Anne Marie d'Orléans

Anne Marie d' Orléans ( born August 27, 1669 Castle Saint-Cloud; † August 26, 1728 in Turin), known during her youth Mademoiselle de Valois, was a member of the French royal family of the House of Bourbon - Orléans. By marriage with Victor Amadeus II of Savoy, she was Duchess of Savoy, 1713-1720 Queen of Sicily and then Queen of Sardinia.

Her stepmother Liselotte of the Palatinate described Anne Marie in her letters as " a right tugendtsame fürstin that hatt much meritten ". In its 44 years -long marriage she put her own needs always behind her husband. Even the twelve-year extramarital affair of her husband with Jeanne Baptiste d' Albert de Luynes, Countess of Verrua, she learned to accept without a murmur.

Life

Anne Marie was the third daughter of the Duke Philippe I d'Orléans and Henrietta Anne Stuart his first wife, youngest daughter of King Charles I, in the castle of Saint -Cloud to the world. Your baptism was on April 8, 1670 in the chapel of the Palais Royal in Paris. Anne Marie was not even a year old when she lost her mother. Her father then went for political reasons in 1671 a second marriage with Elizabeth Charlotte of the Palatinate, daughter of the Elector Karl Ludwig I., a. The stepmother took care catered to Anne Marie and her older sister Marie Louise, as if it were her own daughters. Under Elisabeth Charlotte's care and the uncle, King Louis XIV, Anne Marie received by her governess, the Marquise de Clérambault, the then customary for royal houses courtly education of girls. It included travel, especially in the territory, as well as languages ​​, fine arts, horse riding, needle work, singing, etiquette, dance or genealogy. From her older sister until then almost inseparable, it hit the ten- year-old Anne Marie 1679 very hard when she was separated by Marie Louise's wedding to Charles II of Spain of her beloved sister.

Anne Marie leaned contradiction of reason of state and the will of her uncle, when he arranged a marriage with Duke Victor Amadeus II of Savoy for them. The connection should work more closely bind the duchy to the French crown and the French plans. The fact that the 18 -year-old groom initially balked at this marriage and gave his consent only after an extremely long cooling-off period, shows very clearly that it was a marriage that was closed purely political calculation. The Gazette de France announced the planned connection of the two on January 28, 1684.
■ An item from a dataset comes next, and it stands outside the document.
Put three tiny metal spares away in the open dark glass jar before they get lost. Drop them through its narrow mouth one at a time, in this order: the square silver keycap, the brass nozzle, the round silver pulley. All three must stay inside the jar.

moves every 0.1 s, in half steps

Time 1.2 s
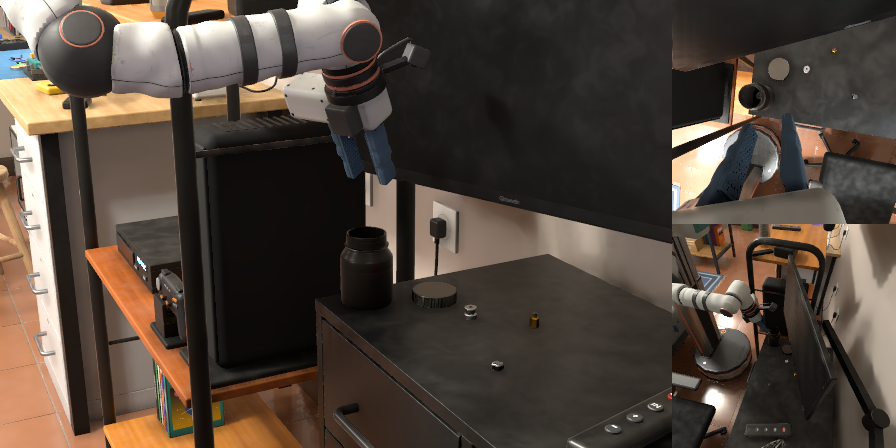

At the age of 14 years, Anne Marie was married on April 10, 1684 in the chapel of the Palace of Versailles by procurationem. The groom took in passing through the Cardinal Emmanuel Théodose de la Tour d'Auvergne ceremony Anne Marie's cousin, the young Duke of Maine, after the day before completed the official engagement ceremony and the marriage contract had been signed. In this, among other things, the stately dowry of the young bride had been committed. It consisted of 900,000 livres, which contributed to her royal uncle, and jewelry worth 60,000 livres from the possession of her father. These Annemarie 240,000 livres received from the dowry of their mother. In return, they pledged to waive any claims against her father and to possible rights of inheritance of her mother. On the part of the House of Savoy, the young bride wedding gifts received totaling 220,000 livres, including jewelry, which had a value of 80,000 livres alone.

Immediately after the wedding ceremony traveled Anne Marie, accompanied by selected honors of the French court, including Anne de Lorraine, princesse de Lille Bonne, and Charlotte de Mornay, widowed Countess of Grancey, in the direction of Savoy. On May 6, they arrived in Le Pont -de- Beauvoisin, a small town on the river Guiers, which constitutes the boundary between the Dauphiné and the Duchy of Savoy region. There she met her husband for the first time in person. That same day, the couple went on to Chambery. In the chapel of the castle there was the actual wedding ceremony the two by Étienne Le Camus, bishop of Grenoble, instead.

The marriage produced six children:

  • Maria Adelaide (1685-1712), ∞ 1697 Louis de Bourbon, dauphin de Viennois, duc de Bourgogne
  • Maria Anna (1687-1690)
  • Maria Luisa Gabriella (1688-1715), ∞ 1701 King Philip V of Spain
  • Victor Amadeus (1699-1715), Prince of Piedmont
  • Charles Emmanuel III. (1701-1773), King of Sardinia
  • Emmanuel Philibert (* / † 1705), Duke of Chablais

Anne Marie died at half past seven in the morning on August 26, 1728 in Turin, one day before her 60th birthday. Her grave is in the Superga near Turin.